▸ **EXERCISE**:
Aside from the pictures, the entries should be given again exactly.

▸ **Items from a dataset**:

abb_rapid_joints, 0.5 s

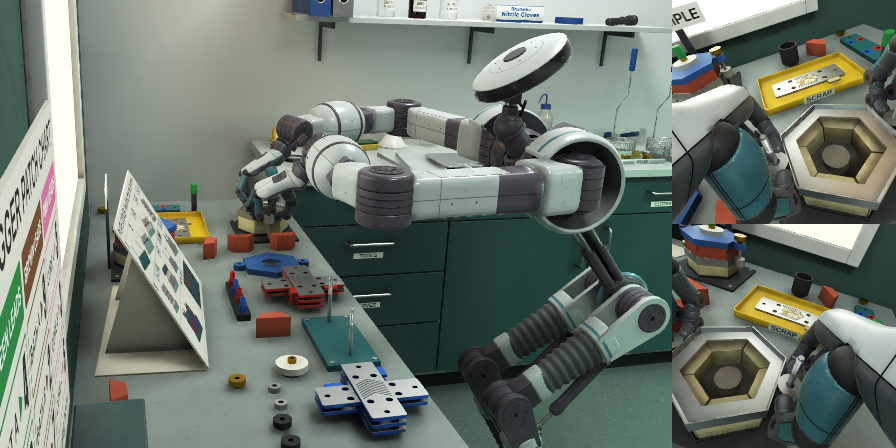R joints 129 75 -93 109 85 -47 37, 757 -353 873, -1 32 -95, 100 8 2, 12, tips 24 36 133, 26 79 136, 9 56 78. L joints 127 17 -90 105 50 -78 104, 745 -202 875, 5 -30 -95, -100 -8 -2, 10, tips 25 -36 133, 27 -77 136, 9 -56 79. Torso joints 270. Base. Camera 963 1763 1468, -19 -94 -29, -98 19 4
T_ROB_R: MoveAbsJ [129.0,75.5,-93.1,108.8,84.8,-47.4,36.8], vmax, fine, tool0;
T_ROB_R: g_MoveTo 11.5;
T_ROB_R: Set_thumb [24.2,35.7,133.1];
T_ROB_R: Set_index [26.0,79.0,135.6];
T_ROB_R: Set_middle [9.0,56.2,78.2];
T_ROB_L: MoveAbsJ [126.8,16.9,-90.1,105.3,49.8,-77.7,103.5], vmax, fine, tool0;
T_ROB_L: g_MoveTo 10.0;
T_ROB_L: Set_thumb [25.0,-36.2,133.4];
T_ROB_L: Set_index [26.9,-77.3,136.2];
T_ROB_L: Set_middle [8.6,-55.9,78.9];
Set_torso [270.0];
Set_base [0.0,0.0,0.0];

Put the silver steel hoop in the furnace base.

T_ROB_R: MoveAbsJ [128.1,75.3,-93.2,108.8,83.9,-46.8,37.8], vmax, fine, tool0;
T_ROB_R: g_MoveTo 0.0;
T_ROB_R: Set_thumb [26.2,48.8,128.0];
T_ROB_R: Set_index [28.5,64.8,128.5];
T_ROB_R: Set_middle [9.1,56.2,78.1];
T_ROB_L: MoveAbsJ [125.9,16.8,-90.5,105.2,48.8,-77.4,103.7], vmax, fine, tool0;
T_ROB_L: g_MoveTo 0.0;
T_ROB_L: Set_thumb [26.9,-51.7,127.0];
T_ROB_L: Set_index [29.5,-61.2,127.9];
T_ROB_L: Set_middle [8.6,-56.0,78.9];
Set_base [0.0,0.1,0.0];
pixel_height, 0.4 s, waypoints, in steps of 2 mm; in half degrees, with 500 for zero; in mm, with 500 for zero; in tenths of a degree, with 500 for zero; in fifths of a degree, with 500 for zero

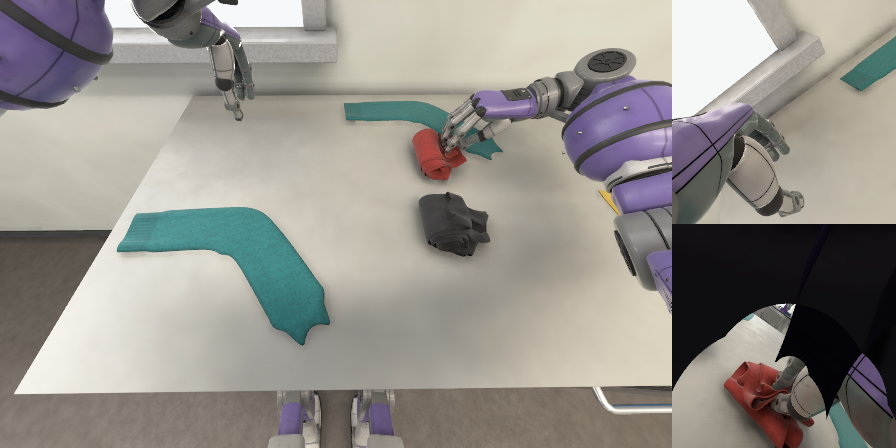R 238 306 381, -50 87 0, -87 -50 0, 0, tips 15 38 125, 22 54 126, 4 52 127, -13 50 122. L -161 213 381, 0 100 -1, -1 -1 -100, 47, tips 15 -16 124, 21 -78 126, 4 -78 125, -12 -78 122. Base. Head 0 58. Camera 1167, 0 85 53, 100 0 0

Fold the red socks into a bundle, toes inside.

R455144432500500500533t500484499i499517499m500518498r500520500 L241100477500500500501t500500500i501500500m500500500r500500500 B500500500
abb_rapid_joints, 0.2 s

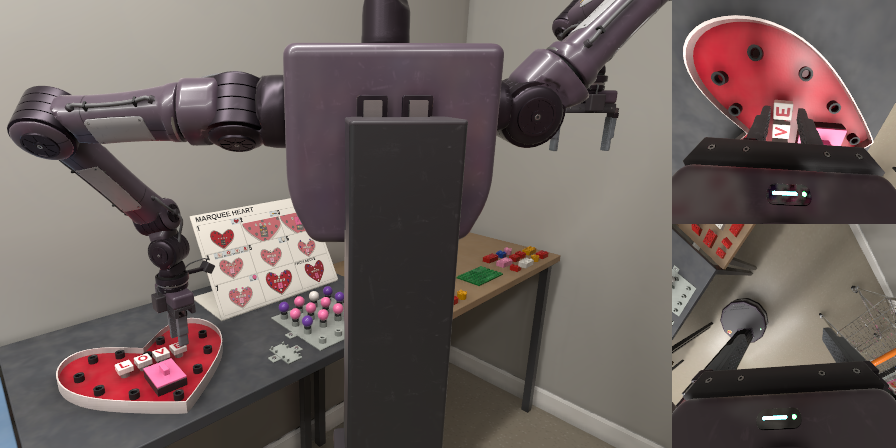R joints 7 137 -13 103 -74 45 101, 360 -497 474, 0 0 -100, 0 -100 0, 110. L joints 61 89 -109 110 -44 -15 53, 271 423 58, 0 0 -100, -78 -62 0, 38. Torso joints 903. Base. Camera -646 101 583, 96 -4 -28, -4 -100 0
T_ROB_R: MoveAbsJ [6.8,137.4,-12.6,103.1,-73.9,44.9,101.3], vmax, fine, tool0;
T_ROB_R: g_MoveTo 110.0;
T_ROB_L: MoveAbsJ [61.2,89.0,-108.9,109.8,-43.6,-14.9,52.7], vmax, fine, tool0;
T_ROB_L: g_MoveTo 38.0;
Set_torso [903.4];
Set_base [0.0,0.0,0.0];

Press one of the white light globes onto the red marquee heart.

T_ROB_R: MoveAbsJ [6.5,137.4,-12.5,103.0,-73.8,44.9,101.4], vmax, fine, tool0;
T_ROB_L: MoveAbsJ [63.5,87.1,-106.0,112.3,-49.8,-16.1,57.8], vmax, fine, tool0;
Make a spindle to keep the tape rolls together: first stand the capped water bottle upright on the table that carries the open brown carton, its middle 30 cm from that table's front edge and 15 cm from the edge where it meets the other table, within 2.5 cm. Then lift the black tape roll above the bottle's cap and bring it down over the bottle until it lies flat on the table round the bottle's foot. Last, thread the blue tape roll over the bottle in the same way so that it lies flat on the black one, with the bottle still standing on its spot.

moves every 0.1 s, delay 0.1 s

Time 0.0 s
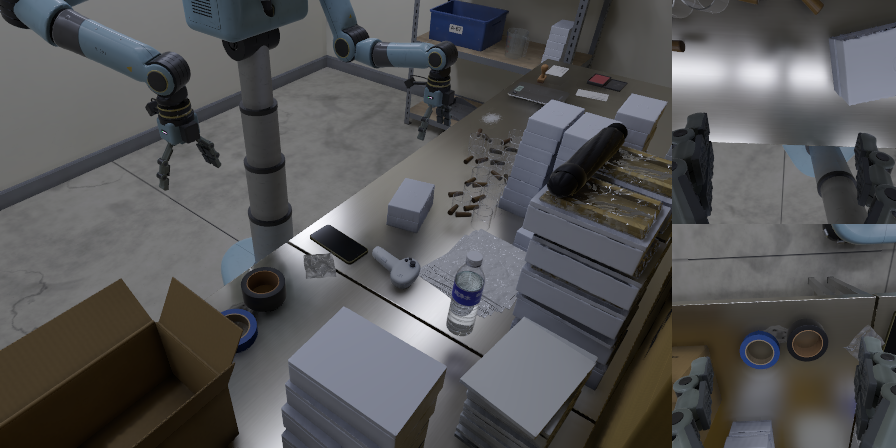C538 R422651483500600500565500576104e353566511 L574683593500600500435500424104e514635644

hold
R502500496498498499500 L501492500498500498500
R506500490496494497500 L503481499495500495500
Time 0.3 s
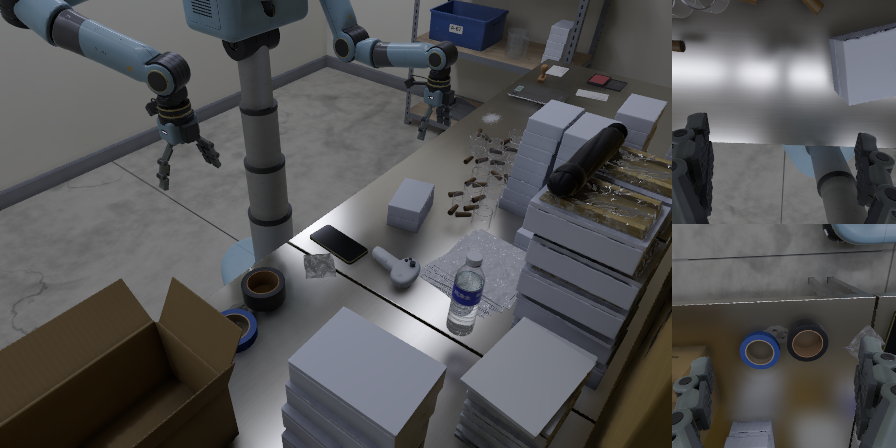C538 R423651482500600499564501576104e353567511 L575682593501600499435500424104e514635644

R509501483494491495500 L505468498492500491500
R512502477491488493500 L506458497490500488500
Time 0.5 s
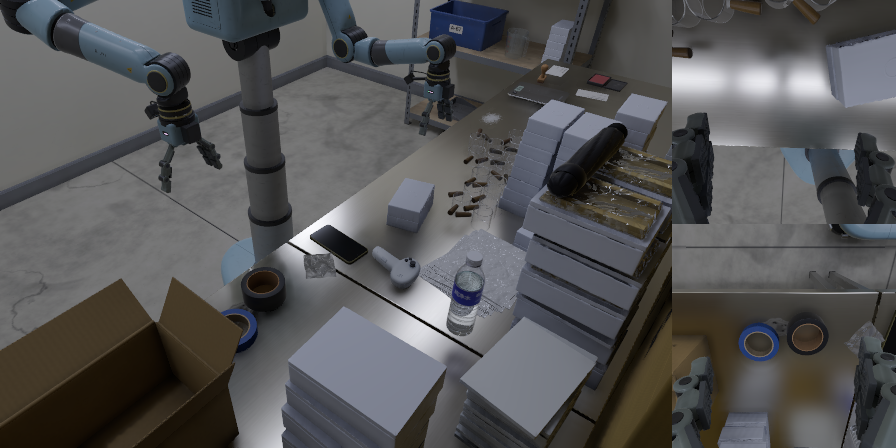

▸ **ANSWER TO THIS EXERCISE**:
abb_rapid_joints, 0.5 s

R joints 129 75 -93 109 85 -47 37, 757 -353 873, -1 32 -95, 100 8 2, 12, tips 24 36 133, 26 79 136, 9 56 78. L joints 127 17 -90 105 50 -78 104, 745 -202 875, 5 -30 -95, -100 -8 -2, 10, tips 25 -36 133, 27 -77 136, 9 -56 79. Torso joints 270. Base. Camera 963 1763 1468, -19 -94 -29, -98 19 4
T_ROB_R: MoveAbsJ [129.0,75.5,-93.1,108.8,84.8,-47.4,36.8], vmax, fine, tool0;
T_ROB_R: g_MoveTo 11.5;
T_ROB_R: Set_thumb [24.2,35.7,133.1];
T_ROB_R: Set_index [26.0,79.0,135.6];
T_ROB_R: Set_middle [9.0,56.2,78.2];
T_ROB_L: MoveAbsJ [126.8,16.9,-90.1,105.3,49.8,-77.7,103.5], vmax, fine, tool0;
T_ROB_L: g_MoveTo 10.0;
T_ROB_L: Set_thumb [25.0,-36.2,133.4];
T_ROB_L: Set_index [26.9,-77.3,136.2];
T_ROB_L: Set_middle [8.6,-55.9,78.9];
Set_torso [270.0];
Set_base [0.0,0.0,0.0];

Put the silver steel hoop in the furnace base.

T_ROB_R: MoveAbsJ [128.1,75.3,-93.2,108.8,83.9,-46.8,37.8], vmax, fine, tool0;
T_ROB_R: g_MoveTo 0.0;
T_ROB_R: Set_thumb [26.2,48.8,128.0];
T_ROB_R: Set_index [28.5,64.8,128.5];
T_ROB_R: Set_middle [9.1,56.2,78.1];
T_ROB_L: MoveAbsJ [125.9,16.8,-90.5,105.2,48.8,-77.4,103.7], vmax, fine, tool0;
T_ROB_L: g_MoveTo 0.0;
T_ROB_L: Set_thumb [26.9,-51.7,127.0];
T_ROB_L: Set_index [29.5,-61.2,127.9];
T_ROB_L: Set_middle [8.6,-56.0,78.9];
Set_base [0.0,0.1,0.0];
pixel_height, 0.4 s, waypoints, in steps of 2 mm; in half degrees, with 500 for zero; in mm, with 500 for zero; in tenths of a degree, with 500 for zero; in fifths of a degree, with 500 for zero

R 238 306 381, -50 87 0, -87 -50 0, 0, tips 15 38 125, 22 54 126, 4 52 127, -13 50 122. L -161 213 381, 0 100 -1, -1 -1 -100, 47, tips 15 -16 124, 21 -78 126, 4 -78 125, -12 -78 122. Base. Head 0 58. Camera 1167, 0 85 53, 100 0 0

Fold the red socks into a bundle, toes inside.

R455144432500500500533t500484499i499517499m500518498r500520500 L241100477500500500501t500500500i501500500m500500500r500500500 B500500500
abb_rapid_joints, 0.2 s

R joints 7 137 -13 103 -74 45 101, 360 -497 474, 0 0 -100, 0 -100 0, 110. L joints 61 89 -109 110 -44 -15 53, 271 423 58, 0 0 -100, -78 -62 0, 38. Torso joints 903. Base. Camera -646 101 583, 96 -4 -28, -4 -100 0
T_ROB_R: MoveAbsJ [6.8,137.4,-12.6,103.1,-73.9,44.9,101.3], vmax, fine, tool0;
T_ROB_R: g_MoveTo 110.0;
T_ROB_L: MoveAbsJ [61.2,89.0,-108.9,109.8,-43.6,-14.9,52.7], vmax, fine, tool0;
T_ROB_L: g_MoveTo 38.0;
Set_torso [903.4];
Set_base [0.0,0.0,0.0];

Press one of the white light globes onto the red marquee heart.

T_ROB_R: MoveAbsJ [6.5,137.4,-12.5,103.0,-73.8,44.9,101.4], vmax, fine, tool0;
T_ROB_L: MoveAbsJ [63.5,87.1,-106.0,112.3,-49.8,-16.1,57.8], vmax, fine, tool0;
Make a spindle to keep the tape rolls together: first stand the capped water bottle upright on the table that carries the open brown carton, its middle 30 cm from that table's front edge and 15 cm from the edge where it meets the other table, within 2.5 cm. Then lift the black tape roll above the bottle's cap and bring it down over the bottle until it lies flat on the table round the bottle's foot. Last, thread the blue tape roll over the bottle in the same way so that it lies flat on the black one, with the bottle still standing on its spot.

moves every 0.1 s, delay 0.1 s

Time 0.0 s
C538 R422651483500600500565500576104e353566511 L574683593500600500435500424104e514635644

hold
R502500496498498499500 L501492500498500498500
R506500490496494497500 L503481499495500495500
Time 0.3 s
C538 R423651482500600499564501576104e353567511 L575682593501600499435500424104e514635644

R509501483494491495500 L505468498492500491500
R512502477491488493500 L506458497490500488500
Time 0.5 s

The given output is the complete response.